Genomic Architecture of Varying Phenotypic Heart Shapes and Association With Cardiovascular Disease Risk

By Jordana Jampel - Last Updated: November 20, 2024

New multi-institutional research examines the genetic basis of the heart’s left and right ventricles using advanced 3D imaging and machine learning. By studying both ventricles together, researchers were able to capture the more intricate multidimensional aspects of heart shape and the shapes’ genomic relationship to cardiovascular disease. The results were published in Nature Communications.

Advertisement

The researchers created statistical shape atlases constructed from 45,683 UK Biobank cardiac magnetic resonance data of different heart shapes. Principal component analysis (PCA) was used to derive principal components (PCs) from the heart shape models to be used as multidimensional heart shape phenotype traits.

With these data, the researchers estimated heritability with the genome-wide association studies (GWAS) and conducted bioinformatics analyses to identify candidate genes and key biologic pathways associated with varied phenotypic characteristics.

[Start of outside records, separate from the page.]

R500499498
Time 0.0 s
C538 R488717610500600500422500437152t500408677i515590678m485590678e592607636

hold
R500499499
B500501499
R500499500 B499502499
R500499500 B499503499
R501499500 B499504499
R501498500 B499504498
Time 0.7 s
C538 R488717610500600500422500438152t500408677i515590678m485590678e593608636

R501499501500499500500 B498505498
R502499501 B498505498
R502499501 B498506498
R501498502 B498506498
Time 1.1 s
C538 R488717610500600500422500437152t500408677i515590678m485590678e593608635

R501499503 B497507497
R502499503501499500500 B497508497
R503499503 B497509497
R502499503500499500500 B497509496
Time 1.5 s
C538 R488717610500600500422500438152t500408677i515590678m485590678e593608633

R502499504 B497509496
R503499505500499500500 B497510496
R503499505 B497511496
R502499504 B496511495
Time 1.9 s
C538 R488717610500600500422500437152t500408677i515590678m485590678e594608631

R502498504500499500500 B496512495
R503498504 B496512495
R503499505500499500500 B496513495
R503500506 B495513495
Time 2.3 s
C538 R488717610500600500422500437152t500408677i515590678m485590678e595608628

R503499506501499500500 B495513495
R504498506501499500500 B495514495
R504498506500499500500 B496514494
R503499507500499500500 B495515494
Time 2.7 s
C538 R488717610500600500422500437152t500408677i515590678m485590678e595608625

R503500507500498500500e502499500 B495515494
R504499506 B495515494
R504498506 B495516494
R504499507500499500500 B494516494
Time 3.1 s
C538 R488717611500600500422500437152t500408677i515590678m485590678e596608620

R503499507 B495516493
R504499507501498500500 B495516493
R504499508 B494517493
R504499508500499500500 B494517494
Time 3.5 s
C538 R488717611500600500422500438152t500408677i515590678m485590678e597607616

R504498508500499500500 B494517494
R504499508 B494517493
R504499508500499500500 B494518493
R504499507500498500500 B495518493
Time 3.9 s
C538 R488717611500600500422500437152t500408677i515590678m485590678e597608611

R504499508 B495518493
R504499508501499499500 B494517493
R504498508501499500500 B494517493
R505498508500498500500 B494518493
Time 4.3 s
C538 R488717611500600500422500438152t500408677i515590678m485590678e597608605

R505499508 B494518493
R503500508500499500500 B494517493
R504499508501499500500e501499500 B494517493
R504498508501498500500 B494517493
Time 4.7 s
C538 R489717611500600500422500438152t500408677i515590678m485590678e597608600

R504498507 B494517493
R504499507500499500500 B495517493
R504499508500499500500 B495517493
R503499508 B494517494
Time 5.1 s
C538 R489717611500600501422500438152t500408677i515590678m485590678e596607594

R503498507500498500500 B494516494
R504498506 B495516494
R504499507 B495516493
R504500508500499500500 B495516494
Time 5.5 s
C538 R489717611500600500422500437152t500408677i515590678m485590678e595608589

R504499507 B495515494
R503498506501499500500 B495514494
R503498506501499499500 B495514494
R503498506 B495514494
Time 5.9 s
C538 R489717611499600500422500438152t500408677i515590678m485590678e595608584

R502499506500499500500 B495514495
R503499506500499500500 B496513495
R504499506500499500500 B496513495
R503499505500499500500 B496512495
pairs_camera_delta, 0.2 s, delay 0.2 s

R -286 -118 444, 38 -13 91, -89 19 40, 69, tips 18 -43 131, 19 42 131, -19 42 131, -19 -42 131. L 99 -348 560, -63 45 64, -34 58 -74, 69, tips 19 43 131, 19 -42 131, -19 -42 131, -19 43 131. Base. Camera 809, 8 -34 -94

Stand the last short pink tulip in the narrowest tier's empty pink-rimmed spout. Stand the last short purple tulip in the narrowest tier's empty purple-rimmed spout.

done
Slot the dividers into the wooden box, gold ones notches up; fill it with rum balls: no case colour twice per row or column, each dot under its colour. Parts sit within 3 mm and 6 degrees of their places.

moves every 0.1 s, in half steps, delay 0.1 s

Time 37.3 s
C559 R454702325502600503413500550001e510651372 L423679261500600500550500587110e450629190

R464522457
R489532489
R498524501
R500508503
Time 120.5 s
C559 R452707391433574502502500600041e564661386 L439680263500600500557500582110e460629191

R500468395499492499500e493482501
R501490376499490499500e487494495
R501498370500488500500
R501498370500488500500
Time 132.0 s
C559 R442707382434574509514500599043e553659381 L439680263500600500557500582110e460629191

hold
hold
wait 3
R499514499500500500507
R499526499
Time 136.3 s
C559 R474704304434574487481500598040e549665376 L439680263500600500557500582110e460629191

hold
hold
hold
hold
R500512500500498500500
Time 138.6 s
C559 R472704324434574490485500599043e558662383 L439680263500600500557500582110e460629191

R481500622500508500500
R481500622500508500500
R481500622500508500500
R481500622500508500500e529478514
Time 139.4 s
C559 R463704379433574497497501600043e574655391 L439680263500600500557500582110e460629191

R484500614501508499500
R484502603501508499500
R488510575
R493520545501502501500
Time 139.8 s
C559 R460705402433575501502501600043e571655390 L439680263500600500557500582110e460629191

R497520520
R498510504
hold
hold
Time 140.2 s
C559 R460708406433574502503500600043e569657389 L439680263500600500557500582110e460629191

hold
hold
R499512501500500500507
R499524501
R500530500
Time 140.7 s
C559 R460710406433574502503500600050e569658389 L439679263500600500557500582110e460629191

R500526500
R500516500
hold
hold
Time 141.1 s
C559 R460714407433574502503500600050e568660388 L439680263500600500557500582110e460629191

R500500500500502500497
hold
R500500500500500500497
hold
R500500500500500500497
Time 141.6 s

PCA was performed on 43,676 cardiac models to identify the independent modes of variation accounting for the greatest amount of shape variation. The result is a set of PCs with a unique Z-score value for each participant reflecting their difference from the mean shape in the direction of the PC. These Z-scores between PCs were uncorrelated. They identified 11 shape dimensions describing the primary phenotypic variations in heart shape.

By plotting cardiac shape ± two standard deviations from the mean in the direction of each PC, the associated biologic shape variation can be visualized:

  • PC1 was associated with overall heart size
  • PC2 with apex-base length
  • PC3 with anterior-posterior width
  • PC4 with relative orientation of the RV respective to the LV
  • PC5 with lateral width

Other PCs had more complicated shape changes. For example, PC9 was associated with relative size and length of the LV respective to the RV. PCs 2, 3, and 5 also represent variations of cardiac sphericity in different dimensions (variation in length in different dimensions causing the ventricles to be more spherical).

Together, the first 11 PCs (PCs that individually captured > 1% variance) accounted for 83.6% of the total shape variation: 83.7% in European individuals (n=41,235), 83.0% in non-European individuals (n=2,441), and 80.7% in participants with previous myocardial infarction (n=671).

“We identified 45 signals across 8 PCs, of which 14 had not previously been reported for any cardiac trait, and 6 which were not associated with any other PC. The PCs demonstrated significant associations with cardiometabolic diseases, including AF and MI, and genetically predicted PCs were generally consistent with these observations,” the researchers noted.